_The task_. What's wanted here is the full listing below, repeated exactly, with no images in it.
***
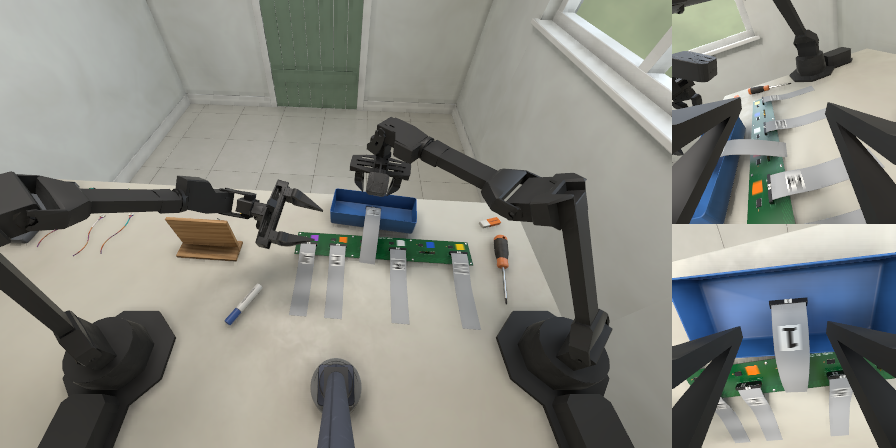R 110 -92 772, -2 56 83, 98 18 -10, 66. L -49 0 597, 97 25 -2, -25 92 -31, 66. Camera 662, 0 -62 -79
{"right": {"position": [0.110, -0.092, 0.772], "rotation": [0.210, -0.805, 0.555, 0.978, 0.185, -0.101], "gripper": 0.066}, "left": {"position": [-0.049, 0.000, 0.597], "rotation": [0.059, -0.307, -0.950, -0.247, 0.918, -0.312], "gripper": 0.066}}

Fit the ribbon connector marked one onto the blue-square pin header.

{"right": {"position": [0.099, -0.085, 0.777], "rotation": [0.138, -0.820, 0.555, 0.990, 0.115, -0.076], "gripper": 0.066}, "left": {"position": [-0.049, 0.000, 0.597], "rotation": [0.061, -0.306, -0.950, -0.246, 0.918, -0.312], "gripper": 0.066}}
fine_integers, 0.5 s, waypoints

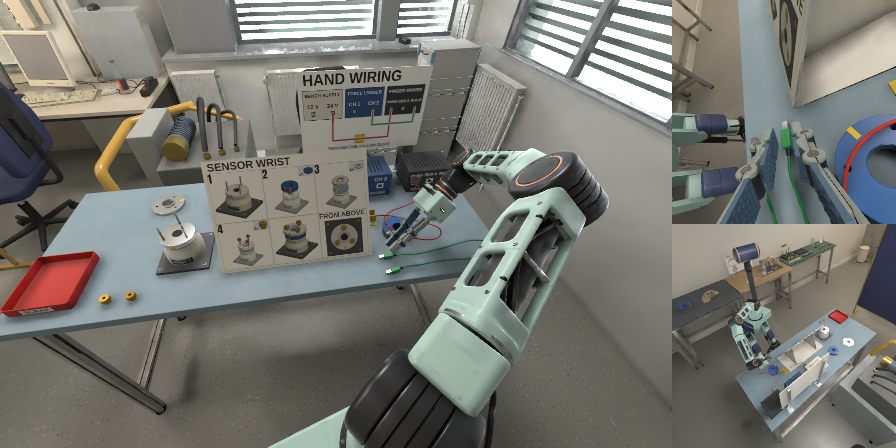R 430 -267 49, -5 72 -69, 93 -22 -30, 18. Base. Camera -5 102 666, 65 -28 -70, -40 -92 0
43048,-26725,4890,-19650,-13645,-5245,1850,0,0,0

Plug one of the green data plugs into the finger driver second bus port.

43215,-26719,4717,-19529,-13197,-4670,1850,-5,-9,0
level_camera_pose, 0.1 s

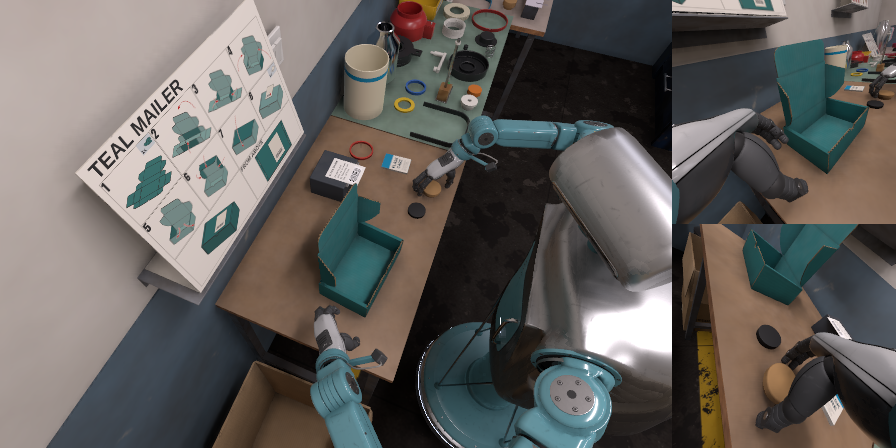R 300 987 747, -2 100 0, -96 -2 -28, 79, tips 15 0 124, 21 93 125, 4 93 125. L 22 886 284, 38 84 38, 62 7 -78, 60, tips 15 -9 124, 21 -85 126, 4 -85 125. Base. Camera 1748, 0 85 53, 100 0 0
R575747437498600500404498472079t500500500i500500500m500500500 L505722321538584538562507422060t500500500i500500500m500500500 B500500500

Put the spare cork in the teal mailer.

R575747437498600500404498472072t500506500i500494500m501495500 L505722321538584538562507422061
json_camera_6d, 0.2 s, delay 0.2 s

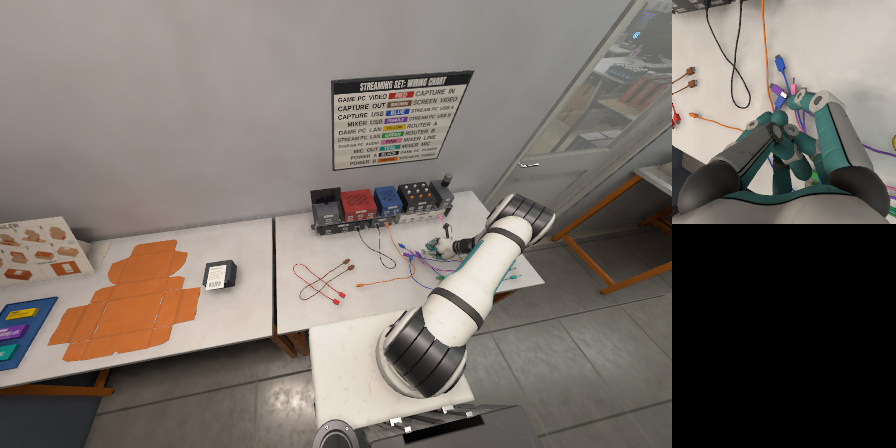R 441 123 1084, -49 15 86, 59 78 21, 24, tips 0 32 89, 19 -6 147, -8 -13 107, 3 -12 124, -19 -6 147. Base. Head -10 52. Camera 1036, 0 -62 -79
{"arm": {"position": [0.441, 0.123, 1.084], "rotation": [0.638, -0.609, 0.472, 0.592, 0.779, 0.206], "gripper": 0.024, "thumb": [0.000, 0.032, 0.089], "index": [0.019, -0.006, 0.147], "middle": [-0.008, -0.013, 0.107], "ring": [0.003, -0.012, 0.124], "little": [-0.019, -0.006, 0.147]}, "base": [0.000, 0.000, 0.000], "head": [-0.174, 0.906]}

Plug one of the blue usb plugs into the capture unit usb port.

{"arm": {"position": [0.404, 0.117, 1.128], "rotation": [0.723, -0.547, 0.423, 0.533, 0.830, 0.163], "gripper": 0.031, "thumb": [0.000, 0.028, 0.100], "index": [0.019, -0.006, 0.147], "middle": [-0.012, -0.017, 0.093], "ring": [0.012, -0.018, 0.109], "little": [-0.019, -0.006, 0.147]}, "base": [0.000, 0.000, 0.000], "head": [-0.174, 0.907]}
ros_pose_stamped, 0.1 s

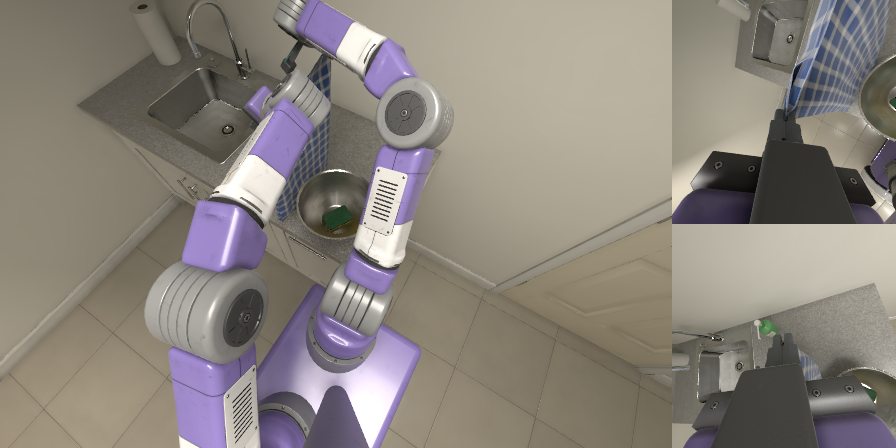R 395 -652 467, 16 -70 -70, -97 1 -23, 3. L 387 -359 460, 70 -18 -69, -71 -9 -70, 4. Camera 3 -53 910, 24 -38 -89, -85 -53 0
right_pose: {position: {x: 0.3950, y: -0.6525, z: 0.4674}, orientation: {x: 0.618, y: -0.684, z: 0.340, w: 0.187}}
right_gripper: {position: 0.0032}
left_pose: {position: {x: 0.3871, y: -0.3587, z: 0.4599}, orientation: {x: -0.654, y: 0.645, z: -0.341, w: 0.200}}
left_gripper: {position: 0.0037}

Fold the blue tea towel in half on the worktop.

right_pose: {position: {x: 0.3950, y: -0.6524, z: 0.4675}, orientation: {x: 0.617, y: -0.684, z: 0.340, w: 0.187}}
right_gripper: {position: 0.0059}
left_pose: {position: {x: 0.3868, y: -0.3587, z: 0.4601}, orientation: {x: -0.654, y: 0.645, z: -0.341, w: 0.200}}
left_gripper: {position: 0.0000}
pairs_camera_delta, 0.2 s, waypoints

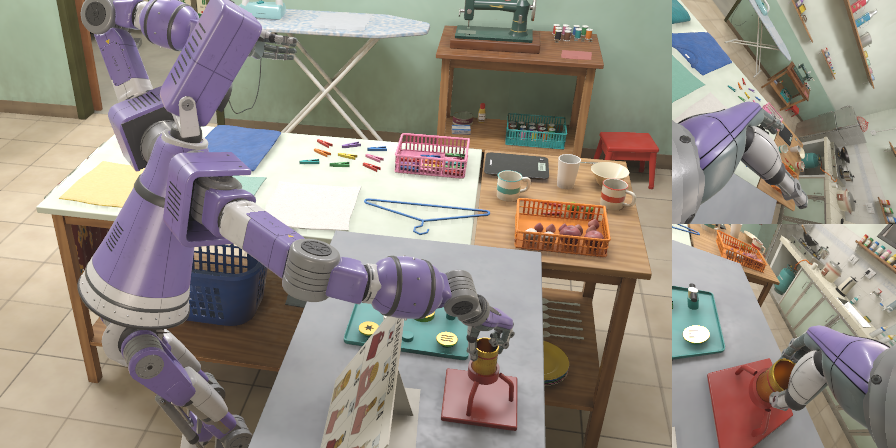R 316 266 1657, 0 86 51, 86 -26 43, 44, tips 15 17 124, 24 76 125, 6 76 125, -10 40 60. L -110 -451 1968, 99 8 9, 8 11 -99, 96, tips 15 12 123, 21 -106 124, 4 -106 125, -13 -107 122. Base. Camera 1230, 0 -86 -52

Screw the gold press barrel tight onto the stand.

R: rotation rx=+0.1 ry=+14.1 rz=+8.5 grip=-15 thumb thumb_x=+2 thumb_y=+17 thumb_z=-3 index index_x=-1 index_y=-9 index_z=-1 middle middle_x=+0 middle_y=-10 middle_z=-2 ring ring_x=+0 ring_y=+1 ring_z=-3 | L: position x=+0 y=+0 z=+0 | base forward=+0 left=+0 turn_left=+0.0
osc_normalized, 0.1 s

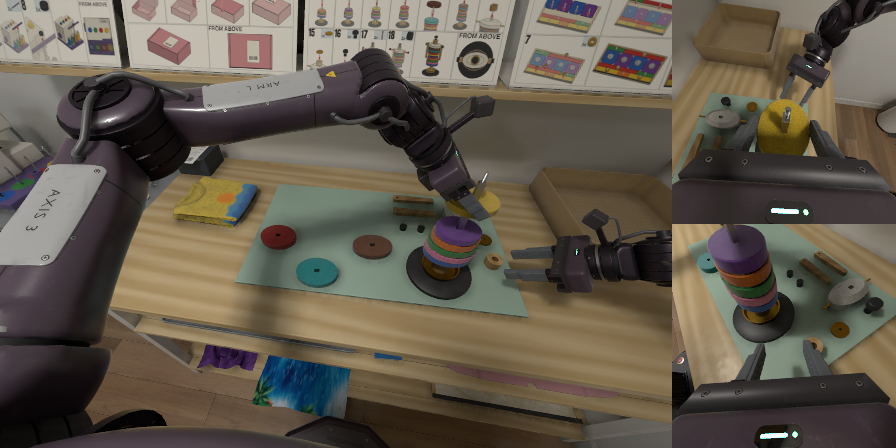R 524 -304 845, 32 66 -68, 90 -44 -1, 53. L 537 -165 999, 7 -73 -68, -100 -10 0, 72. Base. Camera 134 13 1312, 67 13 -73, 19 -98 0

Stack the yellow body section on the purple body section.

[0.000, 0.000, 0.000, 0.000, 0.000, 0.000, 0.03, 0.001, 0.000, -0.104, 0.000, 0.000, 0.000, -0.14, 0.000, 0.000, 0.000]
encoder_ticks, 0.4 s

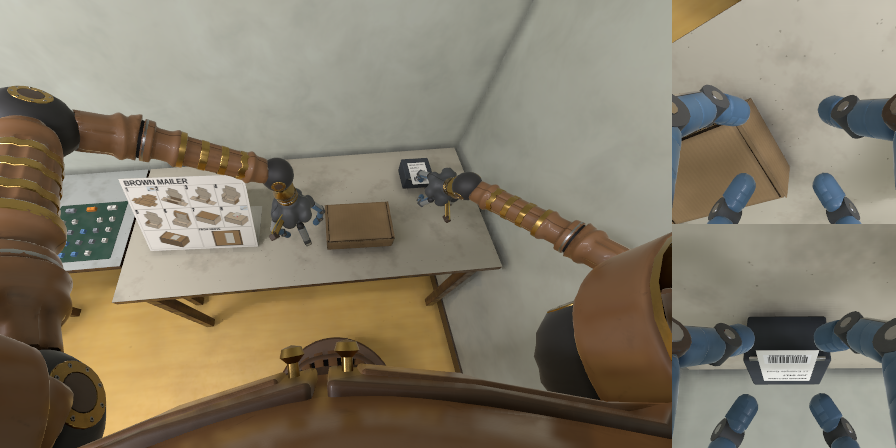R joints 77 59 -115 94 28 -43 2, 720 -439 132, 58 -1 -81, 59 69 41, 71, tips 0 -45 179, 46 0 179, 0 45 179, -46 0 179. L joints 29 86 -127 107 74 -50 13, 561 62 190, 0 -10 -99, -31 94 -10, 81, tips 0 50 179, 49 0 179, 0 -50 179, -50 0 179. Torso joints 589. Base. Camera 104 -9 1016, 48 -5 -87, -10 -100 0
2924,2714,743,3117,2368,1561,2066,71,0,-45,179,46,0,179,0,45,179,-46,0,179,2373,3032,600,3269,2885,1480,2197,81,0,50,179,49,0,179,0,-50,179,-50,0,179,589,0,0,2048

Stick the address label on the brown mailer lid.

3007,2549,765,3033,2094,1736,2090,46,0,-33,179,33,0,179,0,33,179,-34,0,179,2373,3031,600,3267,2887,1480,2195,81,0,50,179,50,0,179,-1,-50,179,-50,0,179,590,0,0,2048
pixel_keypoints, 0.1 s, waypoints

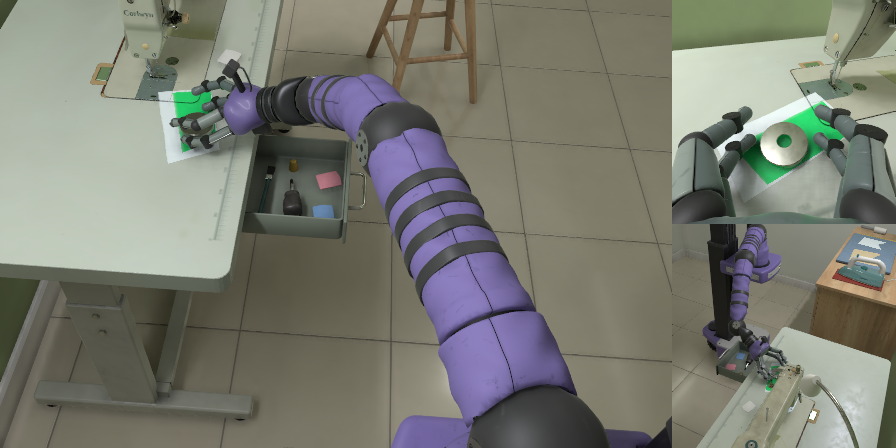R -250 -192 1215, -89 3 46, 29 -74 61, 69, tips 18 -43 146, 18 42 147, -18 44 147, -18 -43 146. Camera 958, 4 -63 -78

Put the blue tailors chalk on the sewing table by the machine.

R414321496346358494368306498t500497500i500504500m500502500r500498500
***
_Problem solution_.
R 110 -92 772, -2 56 83, 98 18 -10, 66. L -49 0 597, 97 25 -2, -25 92 -31, 66. Camera 662, 0 -62 -79
{"right": {"position": [0.110, -0.092, 0.772], "rotation": [0.210, -0.805, 0.555, 0.978, 0.185, -0.101], "gripper": 0.066}, "left": {"position": [-0.049, 0.000, 0.597], "rotation": [0.059, -0.307, -0.950, -0.247, 0.918, -0.312], "gripper": 0.066}}

Fit the ribbon connector marked one onto the blue-square pin header.

{"right": {"position": [0.099, -0.085, 0.777], "rotation": [0.138, -0.820, 0.555, 0.990, 0.115, -0.076], "gripper": 0.066}, "left": {"position": [-0.049, 0.000, 0.597], "rotation": [0.061, -0.306, -0.950, -0.246, 0.918, -0.312], "gripper": 0.066}}
fine_integers, 0.5 s, waypoints

R 430 -267 49, -5 72 -69, 93 -22 -30, 18. Base. Camera -5 102 666, 65 -28 -70, -40 -92 0
43048,-26725,4890,-19650,-13645,-5245,1850,0,0,0

Plug one of the green data plugs into the finger driver second bus port.

43215,-26719,4717,-19529,-13197,-4670,1850,-5,-9,0
level_camera_pose, 0.1 s

R 300 987 747, -2 100 0, -96 -2 -28, 79, tips 15 0 124, 21 93 125, 4 93 125. L 22 886 284, 38 84 38, 62 7 -78, 60, tips 15 -9 124, 21 -85 126, 4 -85 125. Base. Camera 1748, 0 85 53, 100 0 0
R575747437498600500404498472079t500500500i500500500m500500500 L505722321538584538562507422060t500500500i500500500m500500500 B500500500

Put the spare cork in the teal mailer.

R575747437498600500404498472072t500506500i500494500m501495500 L505722321538584538562507422061
json_camera_6d, 0.2 s, delay 0.2 s

R 441 123 1084, -49 15 86, 59 78 21, 24, tips 0 32 89, 19 -6 147, -8 -13 107, 3 -12 124, -19 -6 147. Base. Head -10 52. Camera 1036, 0 -62 -79
{"arm": {"position": [0.441, 0.123, 1.084], "rotation": [0.638, -0.609, 0.472, 0.592, 0.779, 0.206], "gripper": 0.024, "thumb": [0.000, 0.032, 0.089], "index": [0.019, -0.006, 0.147], "middle": [-0.008, -0.013, 0.107], "ring": [0.003, -0.012, 0.124], "little": [-0.019, -0.006, 0.147]}, "base": [0.000, 0.000, 0.000], "head": [-0.174, 0.906]}

Plug one of the blue usb plugs into the capture unit usb port.

{"arm": {"position": [0.404, 0.117, 1.128], "rotation": [0.723, -0.547, 0.423, 0.533, 0.830, 0.163], "gripper": 0.031, "thumb": [0.000, 0.028, 0.100], "index": [0.019, -0.006, 0.147], "middle": [-0.012, -0.017, 0.093], "ring": [0.012, -0.018, 0.109], "little": [-0.019, -0.006, 0.147]}, "base": [0.000, 0.000, 0.000], "head": [-0.174, 0.907]}
ros_pose_stamped, 0.1 s

R 395 -652 467, 16 -70 -70, -97 1 -23, 3. L 387 -359 460, 70 -18 -69, -71 -9 -70, 4. Camera 3 -53 910, 24 -38 -89, -85 -53 0
right_pose: {position: {x: 0.3950, y: -0.6525, z: 0.4674}, orientation: {x: 0.618, y: -0.684, z: 0.340, w: 0.187}}
right_gripper: {position: 0.0032}
left_pose: {position: {x: 0.3871, y: -0.3587, z: 0.4599}, orientation: {x: -0.654, y: 0.645, z: -0.341, w: 0.200}}
left_gripper: {position: 0.0037}

Fold the blue tea towel in half on the worktop.

right_pose: {position: {x: 0.3950, y: -0.6524, z: 0.4675}, orientation: {x: 0.617, y: -0.684, z: 0.340, w: 0.187}}
right_gripper: {position: 0.0059}
left_pose: {position: {x: 0.3868, y: -0.3587, z: 0.4601}, orientation: {x: -0.654, y: 0.645, z: -0.341, w: 0.200}}
left_gripper: {position: 0.0000}
pairs_camera_delta, 0.2 s, waypoints

R 316 266 1657, 0 86 51, 86 -26 43, 44, tips 15 17 124, 24 76 125, 6 76 125, -10 40 60. L -110 -451 1968, 99 8 9, 8 11 -99, 96, tips 15 12 123, 21 -106 124, 4 -106 125, -13 -107 122. Base. Camera 1230, 0 -86 -52

Screw the gold press barrel tight onto the stand.

R: rotation rx=+0.1 ry=+14.1 rz=+8.5 grip=-15 thumb thumb_x=+2 thumb_y=+17 thumb_z=-3 index index_x=-1 index_y=-9 index_z=-1 middle middle_x=+0 middle_y=-10 middle_z=-2 ring ring_x=+0 ring_y=+1 ring_z=-3 | L: position x=+0 y=+0 z=+0 | base forward=+0 left=+0 turn_left=+0.0
osc_normalized, 0.1 s

R 524 -304 845, 32 66 -68, 90 -44 -1, 53. L 537 -165 999, 7 -73 -68, -100 -10 0, 72. Base. Camera 134 13 1312, 67 13 -73, 19 -98 0

Stack the yellow body section on the purple body section.

[0.000, 0.000, 0.000, 0.000, 0.000, 0.000, 0.03, 0.001, 0.000, -0.104, 0.000, 0.000, 0.000, -0.14, 0.000, 0.000, 0.000]
encoder_ticks, 0.4 s

R joints 77 59 -115 94 28 -43 2, 720 -439 132, 58 -1 -81, 59 69 41, 71, tips 0 -45 179, 46 0 179, 0 45 179, -46 0 179. L joints 29 86 -127 107 74 -50 13, 561 62 190, 0 -10 -99, -31 94 -10, 81, tips 0 50 179, 49 0 179, 0 -50 179, -50 0 179. Torso joints 589. Base. Camera 104 -9 1016, 48 -5 -87, -10 -100 0
2924,2714,743,3117,2368,1561,2066,71,0,-45,179,46,0,179,0,45,179,-46,0,179,2373,3032,600,3269,2885,1480,2197,81,0,50,179,49,0,179,0,-50,179,-50,0,179,589,0,0,2048

Stick the address label on the brown mailer lid.

3007,2549,765,3033,2094,1736,2090,46,0,-33,179,33,0,179,0,33,179,-34,0,179,2373,3031,600,3267,2887,1480,2195,81,0,50,179,50,0,179,-1,-50,179,-50,0,179,590,0,0,2048
pixel_keypoints, 0.1 s, waypoints

R -250 -192 1215, -89 3 46, 29 -74 61, 69, tips 18 -43 146, 18 42 147, -18 44 147, -18 -43 146. Camera 958, 4 -63 -78

Put the blue tailors chalk on the sewing table by the machine.

R414321496346358494368306498t500497500i500504500m500502500r500498500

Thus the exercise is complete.